A US documentary chronicling Japan's notorious 1937 invasion of
the Chinese city Nanjing will open in Chinese cinemas on July 7,
the 70th anniversary of the War of Resistance against Japan.
Director Bill Guttentag, Producer Ted Leonsis,
Co-Director Dan Sturman, Producer Michael Jacobs, and Co-Producer
Violet Du Feng came to Beijing Tuesday to attend the premiere of
the film, then they left for Shanghai to promote the film.
When interviewed by Oriental Morning Post
yesterday, Bill Guttentag said he first thought to do such a film
after he read the book Rape of Nanking recommended by the
producer Ted Leonsis. "I felt that was a forgotten massacre in
history, and the two words 'forgotten' and 'massacre' shouldn't be
put together. I hope we can tell people the truth. For the Chinese
audience, we hope you can respect such history from the bottom of
your heart!"
However, the film may miss the opportunity to be
screened in the very place where tragedy happened - Nanjing. In all
of Jiangsu Province, only Wuxi city has bought a
copy of the film. An official from the Oriental Cinema Circuit
explained to the paper that this is summer vacation, when people
will embrace blockbusters like Transformers.
The 90-minute documentary, Nanking (the
old spelling of the city's name), will be screened after the summer
vacation. Otherwise there will be few people who immediately want
to see this film, and the educational meaning of the film will not
be fully realized, he added.
Beijing's cinemas have already bought 8 copies
while Shanghai's bought 18 copies to screen. They are willing to
leave certain space for Nanking to screen even though
other blockbusters will rob the box offices.
In January 2007, the documentary Nanking
debuted at Sundance Film Festival where it received the Editing
Award. In April, it won the Humanitarian Award for Best Documentary
at the Hong Kong International Film Festival.
But Japanese filmmaker Satoru Mizushima called the
film a "setup by China to control intelligence," and plans to
release his own documentary, The Truth about Nanjing, in
which the massacre is portrayed as merely political propaganda.

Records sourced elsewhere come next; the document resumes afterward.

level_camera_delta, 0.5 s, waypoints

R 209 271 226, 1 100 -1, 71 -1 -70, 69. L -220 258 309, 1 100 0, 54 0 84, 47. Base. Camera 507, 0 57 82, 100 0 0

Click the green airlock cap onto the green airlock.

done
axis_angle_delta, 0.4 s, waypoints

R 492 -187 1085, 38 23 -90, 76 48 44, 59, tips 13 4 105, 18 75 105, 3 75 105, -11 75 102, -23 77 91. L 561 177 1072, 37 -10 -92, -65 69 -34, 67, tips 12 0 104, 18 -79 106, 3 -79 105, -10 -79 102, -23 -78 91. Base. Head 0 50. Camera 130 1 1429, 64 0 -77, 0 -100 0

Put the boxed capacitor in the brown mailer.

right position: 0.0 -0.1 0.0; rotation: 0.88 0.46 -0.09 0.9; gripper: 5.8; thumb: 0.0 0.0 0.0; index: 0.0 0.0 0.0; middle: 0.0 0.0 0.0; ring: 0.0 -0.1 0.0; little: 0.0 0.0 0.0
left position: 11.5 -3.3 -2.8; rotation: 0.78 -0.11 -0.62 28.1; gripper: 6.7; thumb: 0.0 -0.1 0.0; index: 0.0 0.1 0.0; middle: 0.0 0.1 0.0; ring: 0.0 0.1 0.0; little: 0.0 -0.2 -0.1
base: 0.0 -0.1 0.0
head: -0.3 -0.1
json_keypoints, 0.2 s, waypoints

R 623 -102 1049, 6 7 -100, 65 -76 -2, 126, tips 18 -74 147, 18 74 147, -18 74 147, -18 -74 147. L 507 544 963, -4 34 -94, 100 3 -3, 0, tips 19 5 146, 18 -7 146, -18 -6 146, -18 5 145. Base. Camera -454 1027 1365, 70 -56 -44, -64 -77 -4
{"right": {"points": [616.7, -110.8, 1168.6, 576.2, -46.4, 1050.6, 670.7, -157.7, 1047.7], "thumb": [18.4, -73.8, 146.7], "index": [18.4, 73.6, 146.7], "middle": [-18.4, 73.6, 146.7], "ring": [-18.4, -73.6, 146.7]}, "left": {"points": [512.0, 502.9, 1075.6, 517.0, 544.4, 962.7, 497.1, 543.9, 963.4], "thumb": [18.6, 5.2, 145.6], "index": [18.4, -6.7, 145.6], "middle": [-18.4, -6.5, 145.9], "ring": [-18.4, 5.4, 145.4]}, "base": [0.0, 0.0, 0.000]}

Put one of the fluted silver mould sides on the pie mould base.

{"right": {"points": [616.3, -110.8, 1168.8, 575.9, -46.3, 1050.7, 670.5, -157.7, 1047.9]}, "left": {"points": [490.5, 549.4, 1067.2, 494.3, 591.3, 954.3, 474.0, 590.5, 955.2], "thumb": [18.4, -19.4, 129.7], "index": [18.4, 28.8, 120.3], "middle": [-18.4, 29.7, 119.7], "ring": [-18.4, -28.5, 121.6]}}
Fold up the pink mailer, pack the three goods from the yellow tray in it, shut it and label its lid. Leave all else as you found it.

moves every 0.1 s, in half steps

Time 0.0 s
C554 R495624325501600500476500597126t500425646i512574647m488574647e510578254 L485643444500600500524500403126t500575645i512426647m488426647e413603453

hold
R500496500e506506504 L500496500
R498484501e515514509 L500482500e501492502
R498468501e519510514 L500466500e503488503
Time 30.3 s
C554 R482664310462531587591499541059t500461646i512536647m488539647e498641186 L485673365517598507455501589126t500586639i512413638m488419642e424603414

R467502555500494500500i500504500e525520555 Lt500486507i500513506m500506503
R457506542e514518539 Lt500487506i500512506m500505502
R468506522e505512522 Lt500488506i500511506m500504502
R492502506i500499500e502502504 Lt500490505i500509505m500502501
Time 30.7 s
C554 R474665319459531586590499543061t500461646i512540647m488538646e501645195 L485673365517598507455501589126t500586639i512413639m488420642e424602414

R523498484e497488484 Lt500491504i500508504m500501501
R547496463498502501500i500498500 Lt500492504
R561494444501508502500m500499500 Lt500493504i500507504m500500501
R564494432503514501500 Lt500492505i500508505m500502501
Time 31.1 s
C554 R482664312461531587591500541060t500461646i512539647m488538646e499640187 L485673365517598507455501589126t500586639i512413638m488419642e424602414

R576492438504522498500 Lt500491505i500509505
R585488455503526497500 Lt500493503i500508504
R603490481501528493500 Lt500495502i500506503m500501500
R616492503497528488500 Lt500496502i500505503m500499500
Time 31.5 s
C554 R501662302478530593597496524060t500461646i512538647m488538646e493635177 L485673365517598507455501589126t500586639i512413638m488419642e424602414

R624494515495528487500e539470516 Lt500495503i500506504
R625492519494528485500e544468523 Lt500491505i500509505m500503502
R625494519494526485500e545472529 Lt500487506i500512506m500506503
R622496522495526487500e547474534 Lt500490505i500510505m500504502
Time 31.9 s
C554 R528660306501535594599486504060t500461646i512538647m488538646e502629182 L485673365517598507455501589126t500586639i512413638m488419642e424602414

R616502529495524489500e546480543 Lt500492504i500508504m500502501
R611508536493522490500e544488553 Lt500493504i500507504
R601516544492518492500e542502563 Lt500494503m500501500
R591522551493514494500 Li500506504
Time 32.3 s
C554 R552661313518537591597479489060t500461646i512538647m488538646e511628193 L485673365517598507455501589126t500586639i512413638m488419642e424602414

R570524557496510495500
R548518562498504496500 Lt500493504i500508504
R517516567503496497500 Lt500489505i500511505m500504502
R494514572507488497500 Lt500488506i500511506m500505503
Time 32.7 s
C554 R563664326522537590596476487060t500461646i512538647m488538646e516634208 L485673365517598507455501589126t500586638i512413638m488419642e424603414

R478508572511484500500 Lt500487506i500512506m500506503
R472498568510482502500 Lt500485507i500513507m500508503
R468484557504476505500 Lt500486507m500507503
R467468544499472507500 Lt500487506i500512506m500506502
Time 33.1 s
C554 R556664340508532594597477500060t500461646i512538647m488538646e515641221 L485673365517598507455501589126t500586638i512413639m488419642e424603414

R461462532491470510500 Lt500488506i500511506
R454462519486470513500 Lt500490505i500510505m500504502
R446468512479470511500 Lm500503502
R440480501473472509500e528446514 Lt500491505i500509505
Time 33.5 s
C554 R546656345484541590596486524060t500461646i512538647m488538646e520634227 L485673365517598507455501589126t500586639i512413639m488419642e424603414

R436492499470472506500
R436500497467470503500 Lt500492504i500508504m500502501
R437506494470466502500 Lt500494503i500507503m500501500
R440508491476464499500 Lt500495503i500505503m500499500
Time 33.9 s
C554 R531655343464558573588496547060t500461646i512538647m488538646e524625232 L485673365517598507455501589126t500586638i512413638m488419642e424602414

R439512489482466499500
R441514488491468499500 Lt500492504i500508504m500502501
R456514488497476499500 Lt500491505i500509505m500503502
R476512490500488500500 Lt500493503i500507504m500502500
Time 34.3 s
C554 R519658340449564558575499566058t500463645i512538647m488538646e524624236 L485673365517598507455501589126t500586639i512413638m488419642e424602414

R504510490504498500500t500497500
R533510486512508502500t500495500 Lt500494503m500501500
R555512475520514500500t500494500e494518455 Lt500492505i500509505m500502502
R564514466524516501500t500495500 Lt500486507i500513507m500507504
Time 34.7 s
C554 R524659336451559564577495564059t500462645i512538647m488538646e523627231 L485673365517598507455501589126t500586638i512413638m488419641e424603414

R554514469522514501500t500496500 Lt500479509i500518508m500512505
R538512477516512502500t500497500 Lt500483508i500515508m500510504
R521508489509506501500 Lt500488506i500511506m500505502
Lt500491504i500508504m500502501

Besides, not one Japanese distributor has
approached the Nanking production team to express their
willingness to distribute this documentary in Japan.
When asked about the controversy, Guttentag said
many Japanese people still refused to look at the truth in history.
"I heard about the news when I was at Sundance. I felt very
furious. There were so many documents and photos out there, how are
they going to twist the history?" Guttentag said.
Nanking features interviews with Chinese survivors and
Japanese soldiers, along with pictures, letters, and diaries read
by actors portraying Westerners who helped save more than 200,000
Chinese refugees in Nanjing.
The documentary also includes film footage shot by
John Magee, an Episcopal pastor in Nanjing from 1912 to 1940, who
recorded the massacre and rescued many Chinese people.
On July 7, 1937, the intruding Japanese forces
assaulted Lugou Bridge and Chinese soldiers responded with gunfire.
This has been known as the Lugou Bridge Incident, or "July 7
Incident," which marked the beginning of the War of Resistance
against Japan in China.
The Nanjing Massacre occurred in December 1937 when
the Japanese troops occupied the then capital of China. More than
300,000 Chinese are believed murdered and thousands raped.
Ted Leonsis, the film's producer, said the decision
to put the Nanjing Massacre on screen was made after he read the
Rape of Nanking, written by Chinese American author Iris
Chang in early 2005.
Leonsis, also AOL vice chairman, said he was
ashamed of his ignorance of the atrocity and realized that most
Americans had no idea what had happened in China in the winter of
1937.
In the summer of 2005, Leonsis invited the Academy
Award-winning writer/director team of Bill Guttentag and Dan
Sturman to shoot the documentary.
To find the materials that would bring the story of
Nanking to life, Guttentag, Sturman, and their production team
collected thousands of pages of letters, journals, and diaries for
three months by trawling original sources and archives in the
United States, Europe, and Asia.
In China, they met historians, archivists, and
scholars who told them where to look for the best photographs and
footage in China and across the world.
The team also interviewed 22 survivors in the
cities of Nanjing, Suzhou, and Shanghai.
Filming in Japan was more difficult. The production
team said it was challenging to find former Japanese soldiers
willing to talk about their experiences in Nanjing. The Japanese
soldiers who participated in the film were found through members of
the Japanese peace movement.
Upon returning from Asia, the Nanking
production team began the final piece of the filming -- the staged
reading with actors. Filming took place in Los Angeles in August
2006.
The documentary was narrated by Woody Harrelson,
Stephen Dorff, and Mariel Hemingway.
The documentary premiered in Beijing on Tuesday; in
North America, it will be released by THINKFilm in December to
coincide with the 70th anniversary of the massacres in Nanking.